I had a panic attack this morning. It’s not because I had an interview or a big date. It’s because I was trying to buy the Kylie Jenner lip kit, set to go on sale at 4:30 EST.
I’m aware there are scarier things in the world. There are certainly far more serious ones that I should’ve is becoming more worried about, like whether my nail salon sterilizes its tools or whether Donald Trump will be the next president of the United States.
However, I like to take things one at a time. Today, my aim wasobtaining the new Kylie Jenner lip kit in Dead of Knight, which appears to be a matte black gloss. My biggest adversary in this endeavor? Time. Also, the occasionally shitty office WiFi.
I love black lipstick. Bitch lips are various kinds of my thing. I’m also truly curious to see how this will stack up against the black lipsticks I already own, like the MAC Lipmix in Black and Kat von D Everlasting Liquid Lipstick in Witches.”What else am I supposed to expend my money on? A 401 K? Paying off my student loans? Charity? Yeah, bolt that.
The thing is, get your claws on a Kylie lip kit necessitates an emotional roller coaster. I did this once before a couple months ago, and it was the single most grueling thing I’ve done in my entire life( and I trained for the marathon 3 years ago, damn it ).
Like grief, get a Kylie lip kit meant I had to go through 12 stages. Spoiler alert: One involves ugly crying.
Stage One: Hunger.
Fact: Seek to get a Kylie lip kit automatically attains you qualified for a job as a detective. You aggressively stalk every single one of Kylie’s access points to the real world: Snapchat, Twitter, Instagram. You try to enlist your friends to help you, but they think you’re cuckoo bananas and dismiss your group chat. You consider get new friends, but a life with Kylie lip kits is a life best lived solo.
Eventually, Kylie or one of her lip-kit goons discloses a hour for a release. It’s like Christmas, your birthday and Frappuccino happy hour rolled into one.
Stage Two: Delirium.
It’s the day of the release, and you can’t stop refreshing. What if Kylie tricked us? What if it was actually in EST not PST? What if the site connection changes? You can’t be left in the dark.

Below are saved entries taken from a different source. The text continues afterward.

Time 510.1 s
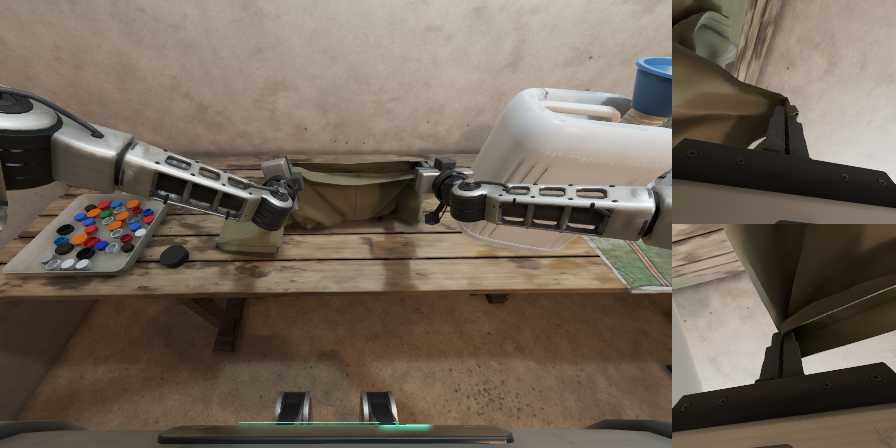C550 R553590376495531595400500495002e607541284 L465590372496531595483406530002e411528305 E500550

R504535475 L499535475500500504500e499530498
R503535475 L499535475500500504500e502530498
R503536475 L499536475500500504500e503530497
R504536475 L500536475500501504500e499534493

You set up notification alerts for the Kylie lip kit Twitter account and pray.
Stage Three: Anger.
You haven’t slept. You haven’t eaten. Your pointer thumb is getting tired from pressing F5. ” You’re pretty sure you haven’t blinked in eight hours. How could Kylie do this to you? How could she destroy their own lives like this?

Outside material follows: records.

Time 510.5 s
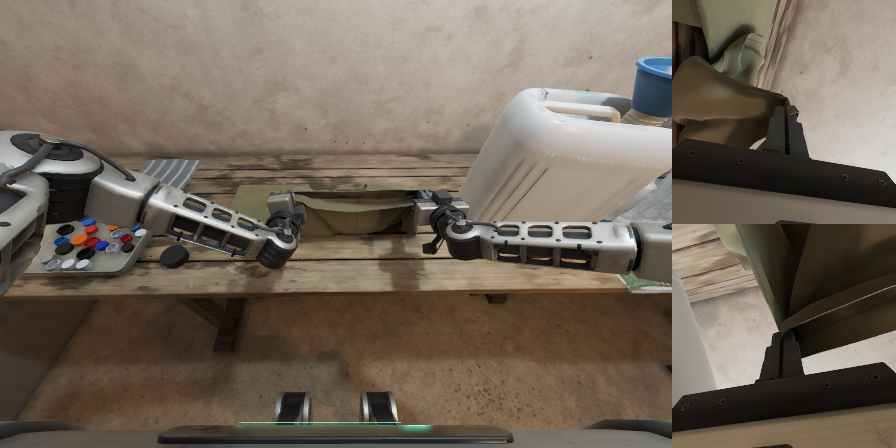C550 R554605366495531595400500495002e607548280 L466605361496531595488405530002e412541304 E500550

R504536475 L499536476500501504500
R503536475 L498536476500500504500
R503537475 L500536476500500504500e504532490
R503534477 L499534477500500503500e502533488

You almost deem backing down but remind yourself that lip-kit glory only comes to a choice few. You wait. You begin to wonder how many calories are in a Kylie lip kit.
Stage Four: Depression.
You’re convinced 4:30 will never come. The lip kits will never go online. You’ve failed in your mission to yourself, to Kylie and to humanity.
You’ll never know the feeling of swiping a matte black liquid lipstick on your lips. You’ll never have lips like Kylie. You might as well curl up into fetal posture and exclaim yourself to sleep now.

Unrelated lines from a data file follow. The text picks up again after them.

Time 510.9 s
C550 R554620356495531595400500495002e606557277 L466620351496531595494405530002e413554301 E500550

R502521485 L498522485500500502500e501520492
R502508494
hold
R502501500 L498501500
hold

Stage Five: Thirst( again ).
CAN SOMEONE GET ME A BURRITO FROM CHIPOTLE, PLEASE I’M DYING.
Stage Six: Hope.
It’s so close, you can nearly savor it. You virtually have your hands on overpriced liquid lipstick greatness. It’ll soon be over. You will soon click complete my purchase and move on with your life.
Until then, maintain freshening like Ryan Gosling is standing behind you and egging on your matte lip dreams.
Stage Seven: Pain.
OMG THREE MINUTES.
The site says they’re restocking. You’re almost there.